Kebakaran hebat melanda area perkebunan tebu di Desa Bendo, Kecamatan Sukodono, Kabupaten Sragen, Jawa Tengah, pada Senin (13/7) pagi sekitar pukul 09.45 WIB. Peristiwa tersebut berawal dari aktivitas pembakaran rumput oleh seorang warga yang kemudian merembet secara cepat ke lahan perkebunan akibat tiupan angin.
Badan Nasional Penanggulangan Bencana (BNPB) mencatat total luasan lahan yang terdampak kebakaran mencapai 4,5 hektare. Beruntung, peristiwa ini tidak memakan korban jiwa, namun kerugian material bagi petani dan pengelola lahan cukup signifikan di tengah upaya pemulihan sektor pertanian pasca-guncangan iklim.
Kepala Pusat Data, Informasi, dan Komunikasi Kebencanaan BNPB, Abdul Muhari, menyebutkan bahwa dinamika cuaca saat ini menjadi faktor pemicu utama meluasnya api. Musim kemarau yang tengah berlangsung diperparah oleh fenomena El Nino moderat, membuat kondisi vegetasi di berbagai wilayah menjadi jauh lebih kering dibandingkan rata-rata tahunan.
Praktik membakar lahan atau rumput memang kerap dilakukan sebagian warga sebagai cara instan membersihkan area. Tanpa perhitungan matang terkait arah angin dan kelembapan tanah, tindakan tersebut berubah menjadi ancaman serius. Kelalaian satu orang bisa merugikan banyak pihak, terutama ketika indeks bahaya kebakaran hutan dan lahan sedang meningkat.
Di Sragen sendiri, komoditas tebu merupakan bagian penting dari mata pencaharian lokal serta menyuplai pabrik gula di wilayah eks Karesidenan Surakarta. Kebakaran seluas 4,5 hektare bukan angka yang kecil bagi petani kecil yang mengandalkan hasil panen musiman. Hilangnya batang tebu yang siap atau mendekati panen berarti hilangnya pendapatan tunai yang telah dinantikan berbulan-bulan.
Dampak kebakaran ini tidak hanya menyentuh aspek ekonomi petani, tetapi juga menambah beban operasional pemerintah daerah untuk penanggulangan bencana. Sementara itu, tim gabungan yang terdiri dari BPBD Kabupaten Sragen dan Dinas Pemadam Kebakaran harus mengerahkan sumber daya untuk pemadaman darat secara intensif.
Kasus di Sragen ini menjadi pengingat bahwa ancaman kebakaran lahan tidak hanya terjadi di wilayah rawan seperti Sumatra dan Kalimantan. Pulau Jawa dengan tingkat kepadatan penduduknya yang tinggi pun rentan terhadap bencana akibat kelalaian manusia, apalagi saat musim kemarau ekstrem melanda.
Menurut para ahli klimatologi, pola kemarau tahun ini membawa risiko lebih tinggi karena anomali suhu permukaan laut yang memicu El Nino. Masyarakat diharapkan lebih waspada dan menghentikan kebiasaan membakar sampah atau rumput di area terbuka. Peralihan ke metode pengolahan lahan mekanis atau kompos perlu digalakkan di tingkat desa.
"Yang terbakar diperkirakan mencapai 4,5 hektare dan tidak menimbulkan korban jiwa," ujar Abdul Muhari dalam keterangannya di Jakarta. Ia menekankan bahwa peristiwa di Sukodono harus menjadi pembelajaran serius bagi masyarakat luas mengenai bahaya membakar lahan tanpa pertimbangan risiko kebakaran susulan.
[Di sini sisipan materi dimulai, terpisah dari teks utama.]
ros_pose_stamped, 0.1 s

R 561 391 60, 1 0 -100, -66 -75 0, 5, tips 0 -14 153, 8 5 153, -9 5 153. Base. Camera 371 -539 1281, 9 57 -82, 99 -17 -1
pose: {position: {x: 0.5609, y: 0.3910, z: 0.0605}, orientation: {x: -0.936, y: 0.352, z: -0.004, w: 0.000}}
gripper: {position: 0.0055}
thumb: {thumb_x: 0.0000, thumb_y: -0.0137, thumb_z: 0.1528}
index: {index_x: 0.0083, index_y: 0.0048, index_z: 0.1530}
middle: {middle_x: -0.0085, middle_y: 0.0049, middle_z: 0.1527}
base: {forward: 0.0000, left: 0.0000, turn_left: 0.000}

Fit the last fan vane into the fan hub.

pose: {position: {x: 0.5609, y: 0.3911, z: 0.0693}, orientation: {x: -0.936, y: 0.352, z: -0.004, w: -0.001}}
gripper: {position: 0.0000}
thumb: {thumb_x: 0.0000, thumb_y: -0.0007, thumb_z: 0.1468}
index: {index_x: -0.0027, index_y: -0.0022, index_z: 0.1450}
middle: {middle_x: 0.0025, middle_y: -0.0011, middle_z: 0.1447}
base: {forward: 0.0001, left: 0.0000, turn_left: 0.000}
Direktorat Pengendalian Operasi BNPB mengonfirmasi bahwa proses pemadaman berlangsung hingga Senin sore. Petugas di lapangan melaporkan kondisi kebakaran telah memasuki tahap pendinginan. Kendati demikian, personel tetap bersiaga untuk memastikan seluruh sisa bara api benar-benar padam dan tidak memicu kebakaran susulan di malam hari.
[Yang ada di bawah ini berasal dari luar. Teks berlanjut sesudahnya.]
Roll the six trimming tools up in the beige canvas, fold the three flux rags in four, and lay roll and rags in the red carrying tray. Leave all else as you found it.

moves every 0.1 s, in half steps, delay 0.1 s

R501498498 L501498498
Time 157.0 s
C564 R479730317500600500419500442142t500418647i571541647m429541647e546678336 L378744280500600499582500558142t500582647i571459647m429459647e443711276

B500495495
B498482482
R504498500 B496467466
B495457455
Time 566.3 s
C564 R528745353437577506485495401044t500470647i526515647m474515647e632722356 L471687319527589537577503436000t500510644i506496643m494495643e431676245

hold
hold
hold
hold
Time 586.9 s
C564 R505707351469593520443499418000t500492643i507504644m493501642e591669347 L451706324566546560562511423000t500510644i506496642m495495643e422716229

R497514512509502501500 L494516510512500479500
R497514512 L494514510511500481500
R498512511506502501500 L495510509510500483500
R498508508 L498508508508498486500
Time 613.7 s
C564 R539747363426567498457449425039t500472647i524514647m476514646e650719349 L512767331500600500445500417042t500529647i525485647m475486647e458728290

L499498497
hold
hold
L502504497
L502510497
Ke depan, penguatan sistem peringatan dini di tingkat kecamatan menjadi krusial. Pemerintah daerah Sragen perlu memperketat pengawasan terhadap aktivitas warga di area perkebunan, terutama saat indeks cuaca ekstrem meningkat. Sosialisasi larangan pembakaran lahan terbuka wajib dilakukan secara berulang menjelang musim kemarau panjang.
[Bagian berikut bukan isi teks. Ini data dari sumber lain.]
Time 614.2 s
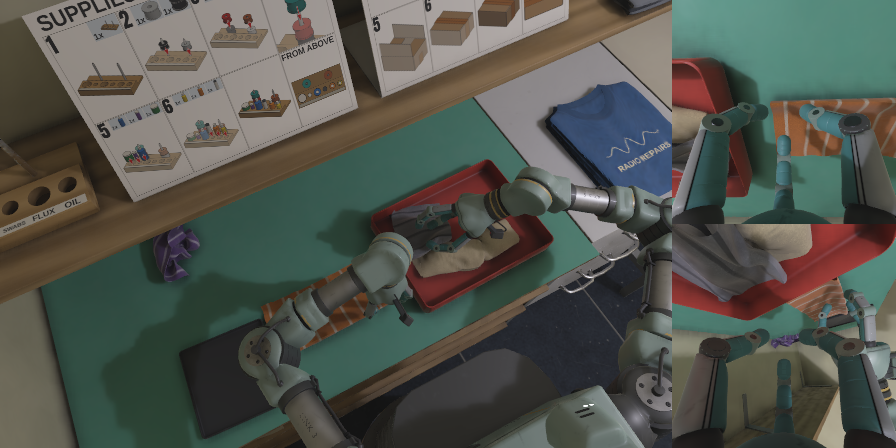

Kolaborasi antara BPBD, TNI, Polri, dan masyarakat dalam pembentukan relawan peduli api di desa juga harus diperluas. Dengan kesiapsiagaan yang lebih baik, kerugian akibat kelalaian kecil seperti bakar rumput dapat dicegah sejak dini. Keselamatan lahan pertanian merupakan bagian tak terpisahkan dari ketahanan pangan nasional.